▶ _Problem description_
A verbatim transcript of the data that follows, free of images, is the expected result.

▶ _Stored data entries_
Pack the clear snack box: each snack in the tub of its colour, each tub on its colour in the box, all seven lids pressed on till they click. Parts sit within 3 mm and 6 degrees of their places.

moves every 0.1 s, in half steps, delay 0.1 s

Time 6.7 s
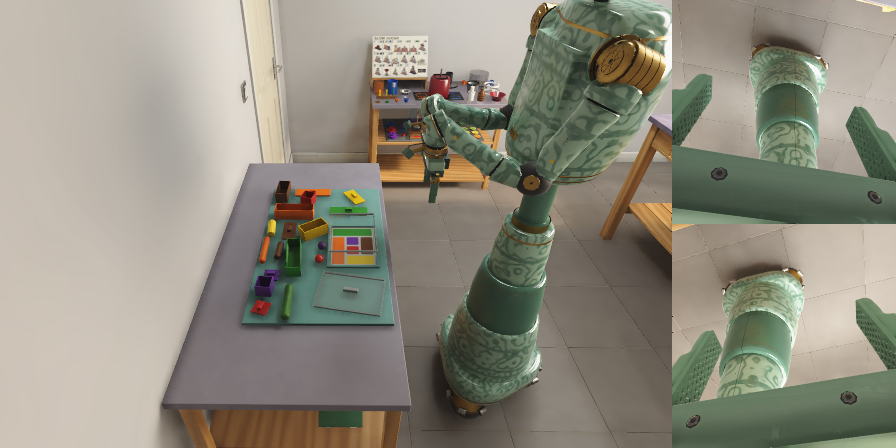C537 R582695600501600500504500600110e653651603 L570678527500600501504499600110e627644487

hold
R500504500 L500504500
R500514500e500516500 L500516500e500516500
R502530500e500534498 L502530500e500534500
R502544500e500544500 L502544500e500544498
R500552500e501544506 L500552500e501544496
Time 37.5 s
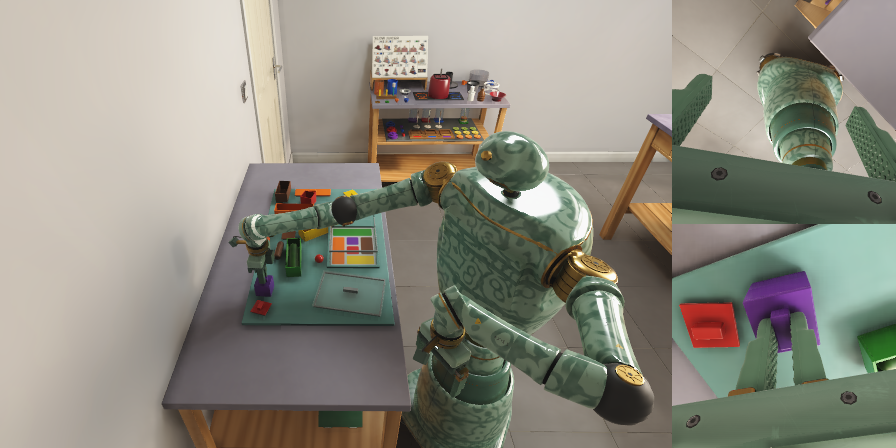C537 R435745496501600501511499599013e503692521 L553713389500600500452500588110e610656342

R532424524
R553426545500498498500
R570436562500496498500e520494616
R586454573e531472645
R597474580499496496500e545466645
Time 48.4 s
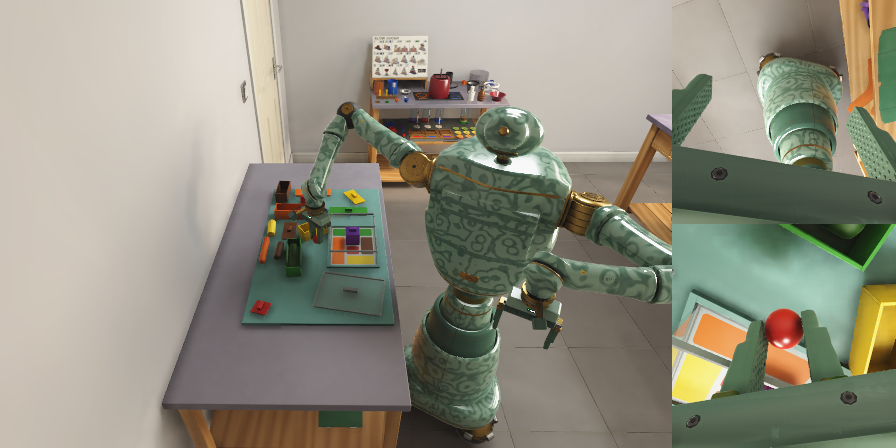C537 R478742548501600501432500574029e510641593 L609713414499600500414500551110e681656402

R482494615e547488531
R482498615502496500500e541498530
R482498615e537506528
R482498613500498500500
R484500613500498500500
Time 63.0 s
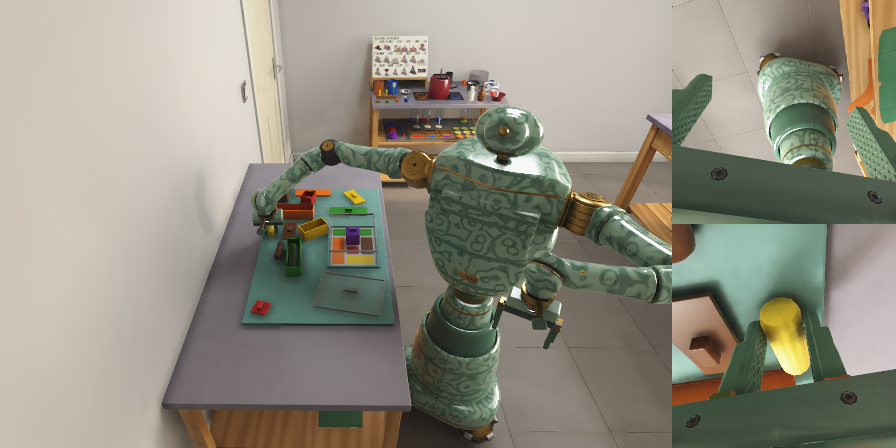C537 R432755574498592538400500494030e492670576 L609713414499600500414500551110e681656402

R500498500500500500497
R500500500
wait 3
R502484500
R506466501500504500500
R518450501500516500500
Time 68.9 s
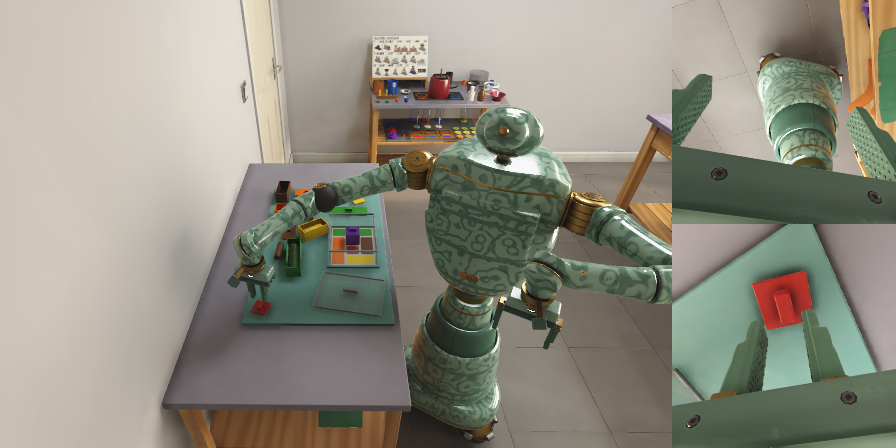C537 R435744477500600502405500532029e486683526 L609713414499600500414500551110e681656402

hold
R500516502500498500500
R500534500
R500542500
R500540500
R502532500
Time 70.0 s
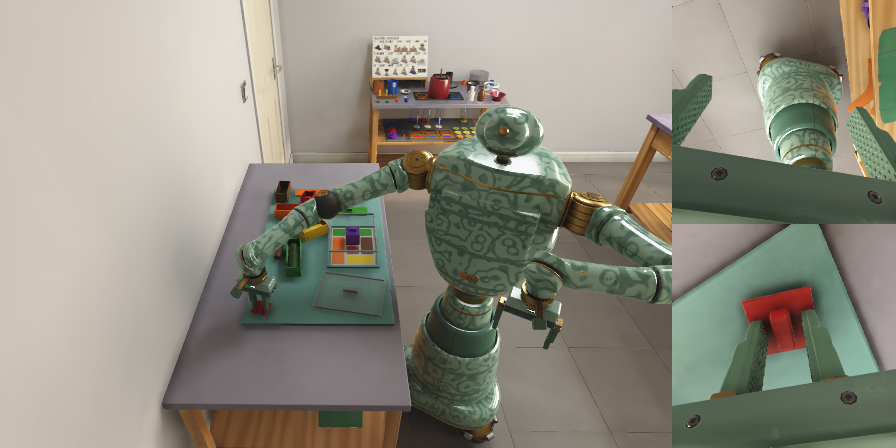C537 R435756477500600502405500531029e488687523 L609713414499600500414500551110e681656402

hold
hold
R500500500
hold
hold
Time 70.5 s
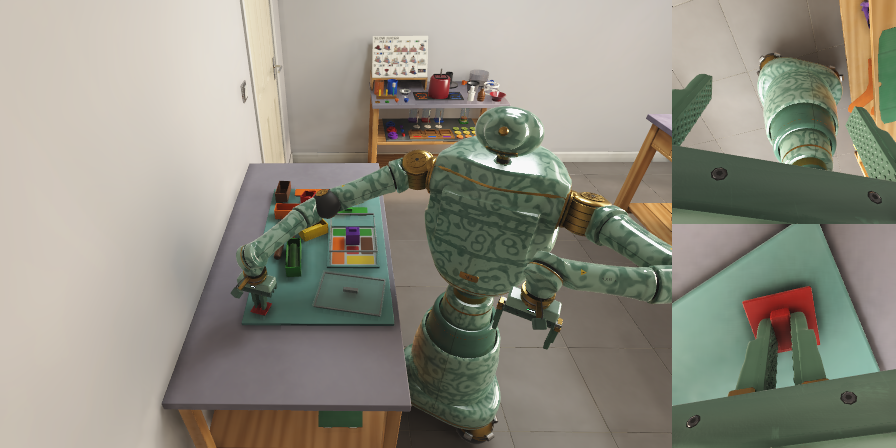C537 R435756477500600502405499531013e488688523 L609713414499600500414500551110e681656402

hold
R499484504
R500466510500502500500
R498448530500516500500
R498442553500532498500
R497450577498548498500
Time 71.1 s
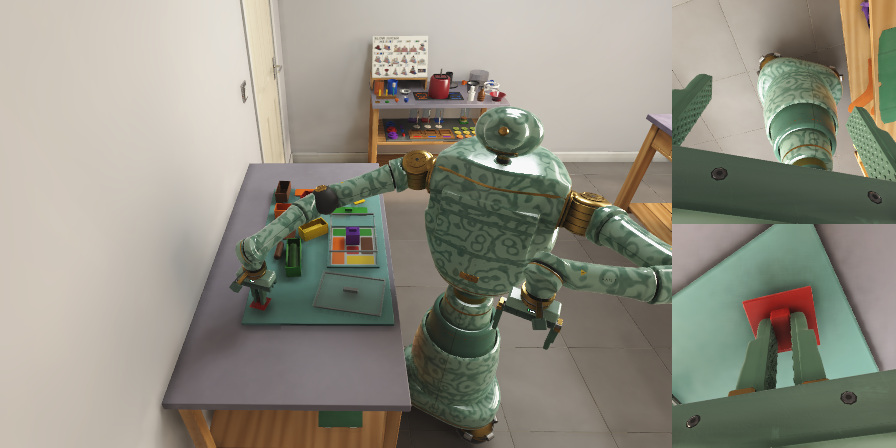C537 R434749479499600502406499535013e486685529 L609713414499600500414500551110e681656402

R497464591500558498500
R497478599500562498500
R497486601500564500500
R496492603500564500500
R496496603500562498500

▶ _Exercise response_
Pack the clear snack box: each snack in the tub of its colour, each tub on its colour in the box, all seven lids pressed on till they click. Parts sit within 3 mm and 6 degrees of their places.

moves every 0.1 s, in half steps, delay 0.1 s

Time 6.7 s
C537 R582695600501600500504500600110e653651603 L570678527500600501504499600110e627644487

hold
R500504500 L500504500
R500514500e500516500 L500516500e500516500
R502530500e500534498 L502530500e500534500
R502544500e500544500 L502544500e500544498
R500552500e501544506 L500552500e501544496
Time 37.5 s
C537 R435745496501600501511499599013e503692521 L553713389500600500452500588110e610656342

R532424524
R553426545500498498500
R570436562500496498500e520494616
R586454573e531472645
R597474580499496496500e545466645
Time 48.4 s
C537 R478742548501600501432500574029e510641593 L609713414499600500414500551110e681656402

R482494615e547488531
R482498615502496500500e541498530
R482498615e537506528
R482498613500498500500
R484500613500498500500
Time 63.0 s
C537 R432755574498592538400500494030e492670576 L609713414499600500414500551110e681656402

R500498500500500500497
R500500500
wait 3
R502484500
R506466501500504500500
R518450501500516500500
Time 68.9 s
C537 R435744477500600502405500532029e486683526 L609713414499600500414500551110e681656402

hold
R500516502500498500500
R500534500
R500542500
R500540500
R502532500
Time 70.0 s
C537 R435756477500600502405500531029e488687523 L609713414499600500414500551110e681656402

hold
hold
R500500500
hold
hold
Time 70.5 s
C537 R435756477500600502405499531013e488688523 L609713414499600500414500551110e681656402

hold
R499484504
R500466510500502500500
R498448530500516500500
R498442553500532498500
R497450577498548498500
Time 71.1 s
C537 R434749479499600502406499535013e486685529 L609713414499600500414500551110e681656402

R497464591500558498500
R497478599500562498500
R497486601500564500500
R496492603500564500500
R496496603500562498500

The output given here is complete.